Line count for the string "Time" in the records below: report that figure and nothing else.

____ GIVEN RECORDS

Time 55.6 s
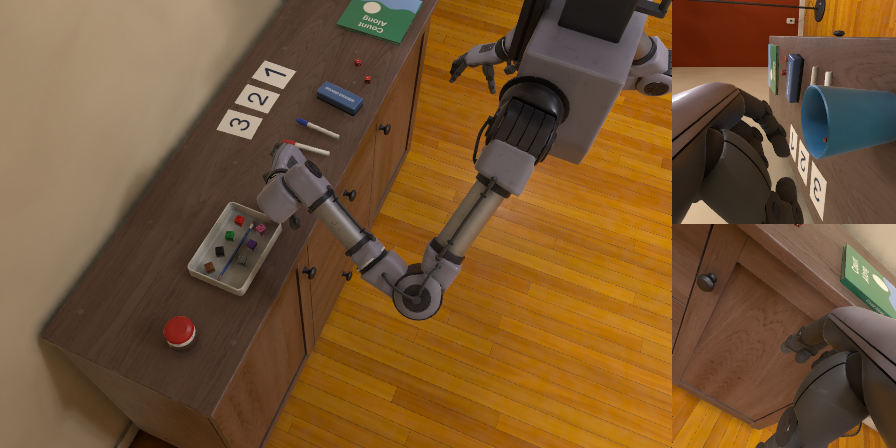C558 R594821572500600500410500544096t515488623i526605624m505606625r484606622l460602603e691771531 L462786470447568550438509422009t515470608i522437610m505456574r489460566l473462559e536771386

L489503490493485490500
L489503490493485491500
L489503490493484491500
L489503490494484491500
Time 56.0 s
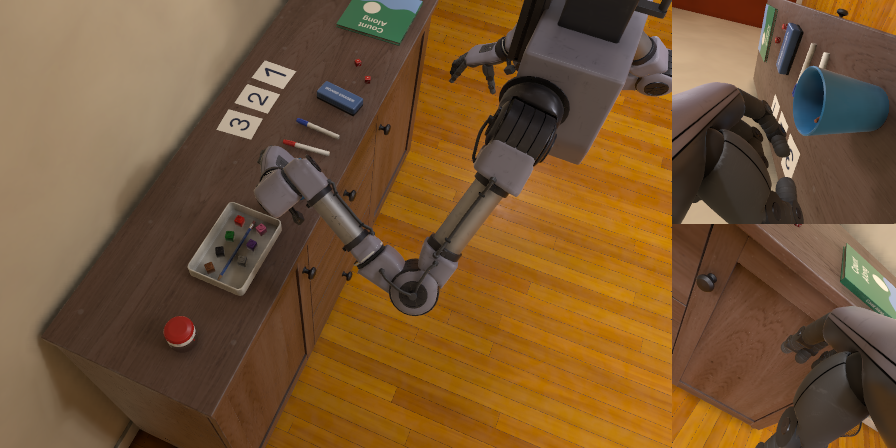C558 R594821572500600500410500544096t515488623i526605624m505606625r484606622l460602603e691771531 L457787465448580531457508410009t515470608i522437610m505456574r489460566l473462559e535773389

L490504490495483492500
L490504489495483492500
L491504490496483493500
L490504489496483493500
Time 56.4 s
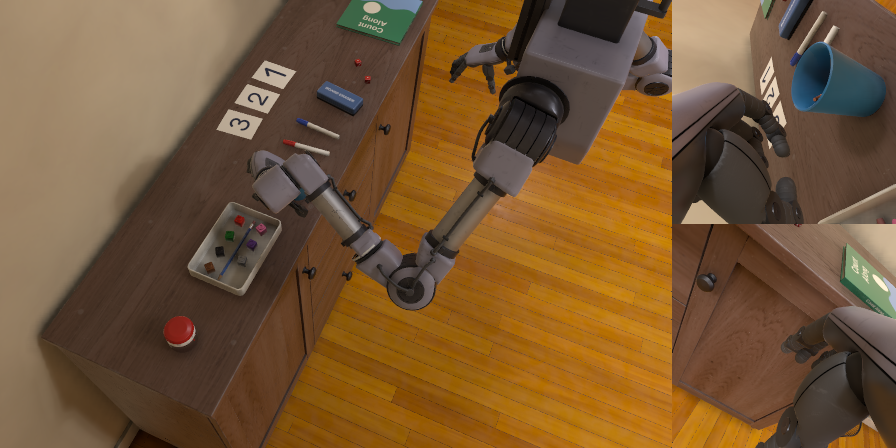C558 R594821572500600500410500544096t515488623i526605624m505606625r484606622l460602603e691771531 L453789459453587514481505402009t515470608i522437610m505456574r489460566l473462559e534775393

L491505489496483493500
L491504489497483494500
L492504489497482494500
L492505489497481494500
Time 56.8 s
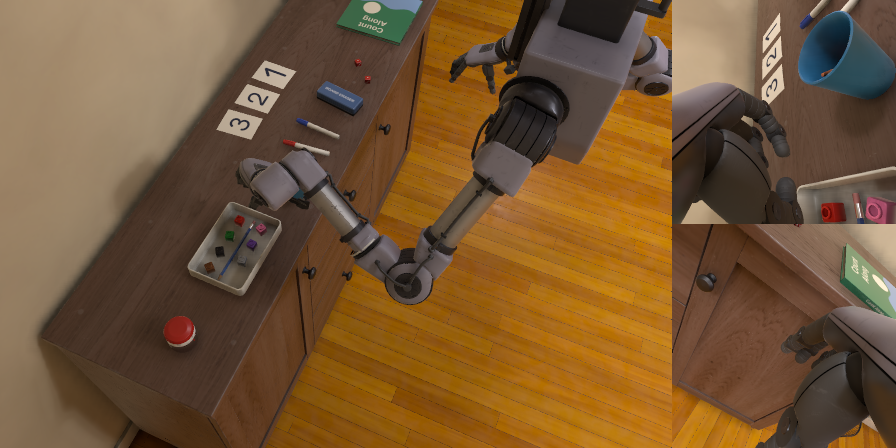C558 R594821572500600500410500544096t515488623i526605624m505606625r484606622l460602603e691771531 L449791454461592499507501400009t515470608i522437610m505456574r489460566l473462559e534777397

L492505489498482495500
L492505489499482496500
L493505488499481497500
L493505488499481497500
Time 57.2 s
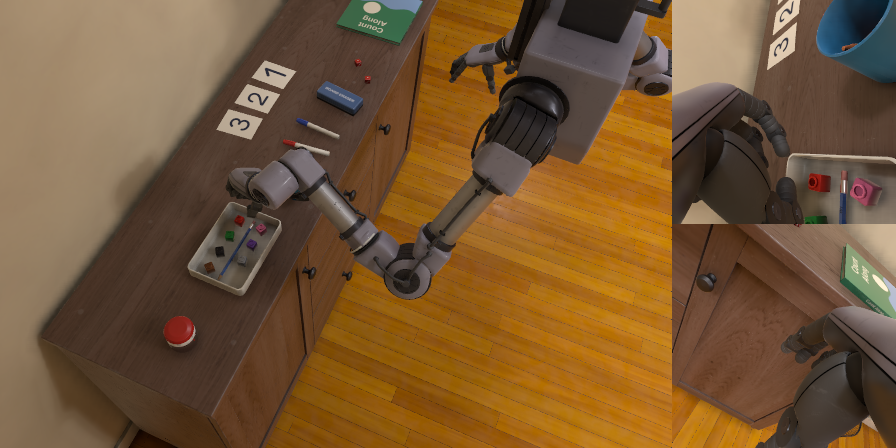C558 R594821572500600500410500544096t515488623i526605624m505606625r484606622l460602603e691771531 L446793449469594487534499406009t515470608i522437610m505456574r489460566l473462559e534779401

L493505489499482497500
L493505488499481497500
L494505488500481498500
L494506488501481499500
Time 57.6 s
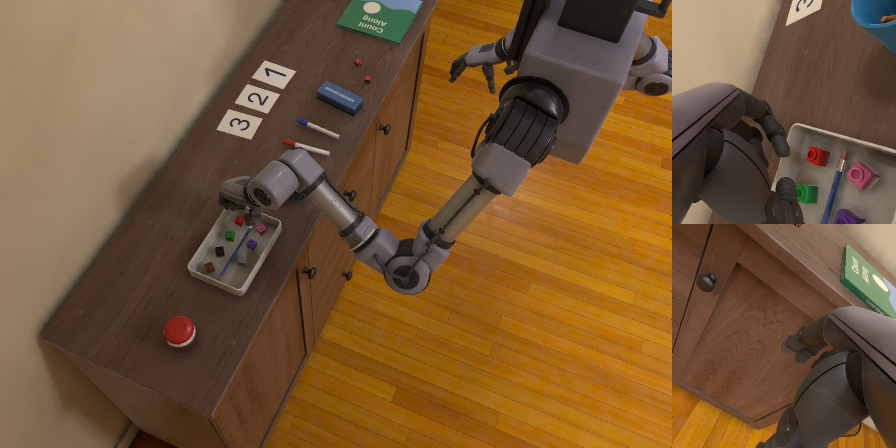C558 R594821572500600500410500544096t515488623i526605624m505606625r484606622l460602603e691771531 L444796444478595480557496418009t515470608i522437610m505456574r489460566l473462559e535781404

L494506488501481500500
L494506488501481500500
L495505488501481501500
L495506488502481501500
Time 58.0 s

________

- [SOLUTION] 7